Dokumentation der Fachtagung am 24.11.2011 in der Akademie Klausenhof, Hamminkeln
In der aktuellen berufsbildungspolitischen Diskussion wird über die Notwendigkeit einer Veränderung oder Verschlankung des Übergangssystems gesprochen, „Warteschleifen“ sollen abgebaut und vor allem benachteiligte und beeinträchtige junge Menschen besser auf Ausbildung und Beruf vorbereitet werden. Das Ziel ist die Schaffung einer kohärenten Förderstruktur im Übergang Schule – Beruf mit einer institutionalisierten kommunalen oder regionalen Steuerung. Auf Bundesebene wie in Nordrhein-Westfalen werden mit wissenschaftlicher Unterstützung aktuell Überlegungen zur Schaffung eines neuen Übergangssystems angestellt.
Grund genug, die Maßnahmevielfalt im Übergang Schule – Beruf, die Qualifikation der hier tätigen Mitarbeiter/innen und natürlich die jungen Menschen selbst, hier besonders die lernbehinderten Jugendlichen, im derzeitigen Übergangssystem in Nordrhein-Westfalen näher zu betrachten und gemeinsam mit Fachleuten aus unterschiedlichen Disziplinen Überlegungen zu einer Umgestaltung und Systematisierung des Übergangs Schule – Beruf zu diskutieren.

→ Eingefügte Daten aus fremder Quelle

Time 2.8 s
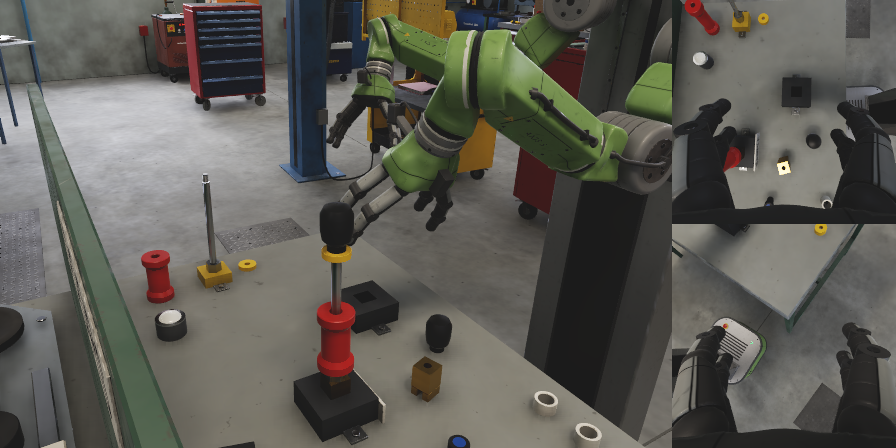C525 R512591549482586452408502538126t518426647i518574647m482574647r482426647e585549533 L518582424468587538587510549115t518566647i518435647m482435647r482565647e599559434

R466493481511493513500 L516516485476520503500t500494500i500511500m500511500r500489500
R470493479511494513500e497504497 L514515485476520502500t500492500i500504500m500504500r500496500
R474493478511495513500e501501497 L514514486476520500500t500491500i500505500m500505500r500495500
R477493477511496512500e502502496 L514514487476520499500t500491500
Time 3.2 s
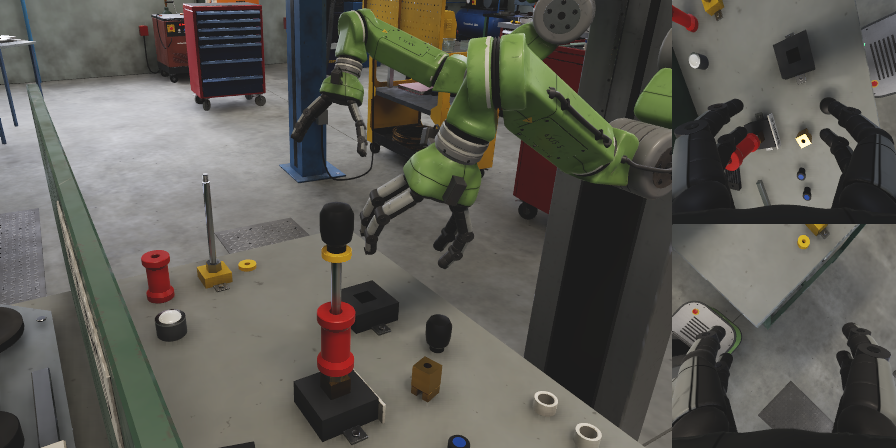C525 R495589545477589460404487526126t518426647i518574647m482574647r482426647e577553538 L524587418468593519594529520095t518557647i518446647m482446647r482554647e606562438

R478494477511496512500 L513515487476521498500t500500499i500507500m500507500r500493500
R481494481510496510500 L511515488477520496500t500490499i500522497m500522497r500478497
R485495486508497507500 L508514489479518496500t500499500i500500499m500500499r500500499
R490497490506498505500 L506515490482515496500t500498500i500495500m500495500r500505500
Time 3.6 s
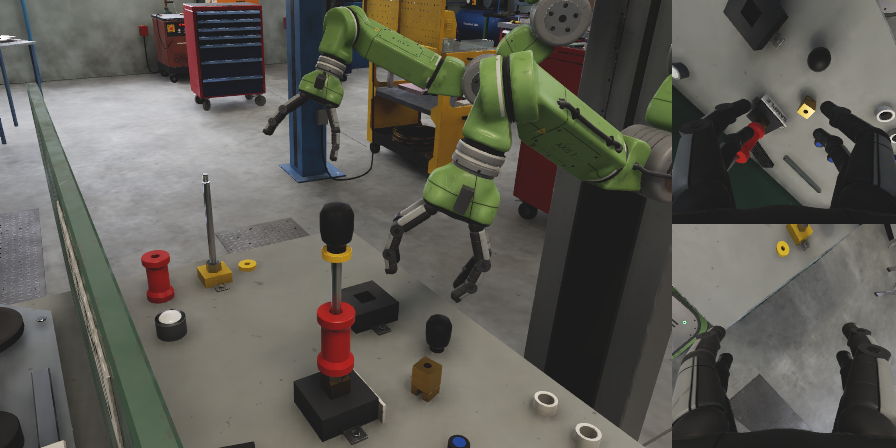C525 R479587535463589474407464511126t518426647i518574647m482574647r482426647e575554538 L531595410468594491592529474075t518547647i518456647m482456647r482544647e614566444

In der Fachtagung am 24.11.2011 in der Akademie Klausenhof, die mit 75 Teilnehmern/innen auf erfreulich große Resonanz gestoßen ist, wurden also
- die Zielgruppen, die nach der Schule aller Voraussicht nach im Übergangssystem auftauchen werden,
- die Mitarbeiter/innen, die für ein „pädagogisches Übergangshandeln“ weitere Qualifikationen benötigen
- und schließlich das Übergangssystem selbst in den Blick genommen.
Aktuell konnte dabei das wenige Tage zuvor im Rahmen des Spitzengesprächs im Ausbildungskonsens NRW erarbeitete „Neue Übergangssystem Schule – Beruf in NRW“ vorgestellt und diskutiert werden.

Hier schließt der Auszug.